The great divide between Mujib followers and estranged liberation warriors took some twists and turns in course of time. In this particular election time the estranged leaders became strange bedfellows with BNP and Jammat leadership to form National United Front of eight parties to challenge Hasina’s bid for power for the third time in succession. Though former Prime Minister Begun Khaleda Begum’s BNP is the core factor in NUF her imprisonment on graft charges and her son acting BNP chairman Tarique Rahaman living in exile in London for many years practically made BNP a non-starter in the election battle. The avowed pro-Pakistani Jaamat-e-Islami could fight the election with BNP symbols only.

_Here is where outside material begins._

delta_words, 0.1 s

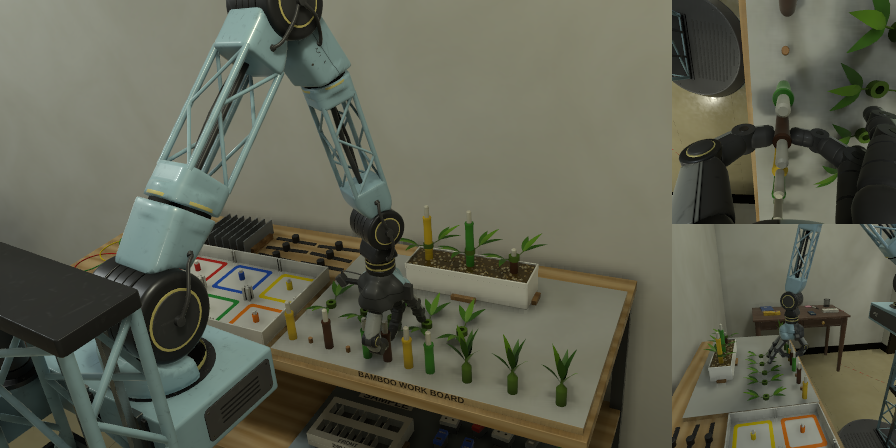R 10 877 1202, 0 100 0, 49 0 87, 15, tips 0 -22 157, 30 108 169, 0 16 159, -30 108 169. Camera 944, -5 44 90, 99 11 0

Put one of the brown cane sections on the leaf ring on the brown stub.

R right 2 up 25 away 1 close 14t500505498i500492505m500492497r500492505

There was some hope when Dr Kamnal Hossain with his impeccable records of political and judicial achievements agreed to become the father figure of NUF. This octogenarian leader formed a Gono Forum along with some star figures in the Bangla liberation movement. Indeed, Dr Hossain defended Sk Mujibur Rahman in the Agartala Conspiracy Case in 1960s and became Foreign Minister after Bangladesh was born.  He lacked foot-soldiers which BNP had kept the Jaamat in the wings. But the BNP rank and file became confused with the leadership’s ambivalence with fighting the election or boycotting the same. Tariq from London wanted boycott. Contrarily, Awami League arrayed with its government power, muscle strength, army loyalists trounced the opposition. The result, Awami League romped home with 288 out of 300 parliamentary seats rather comfortably.
Hopes thereby belied that truly democratic and secular forces would emerge to end the traditional duel discourse between two family-led forces of Hasina-headed Awami league and Khaleda-bossed BNP. Kamal Hossain was the key figure which could bring about that change. His BNP and Jaamat connection failed him and opposition failed as a whole.
Question remains, whither Bangladesh? In a recent interview Bangladesh’s immediate past Chief Justice Surendra Kumar Sinha, a Hindu who now resides in the US, says Hasina used the judiciary to settle score with Khaleda Zia. Sinha alleges Hasina used military intelligence to harass him and finally forcing him to leave the country. “I feel Bangladesh is the mirror of Pakistan,” However Hasina hates Pakistan, she is actually turning Bangladesh into a Pakistan in every possible way, Sinha made more threatening comments accusing  Hasina of stifling free speech, giving unnecessary power to the army and making it a police State.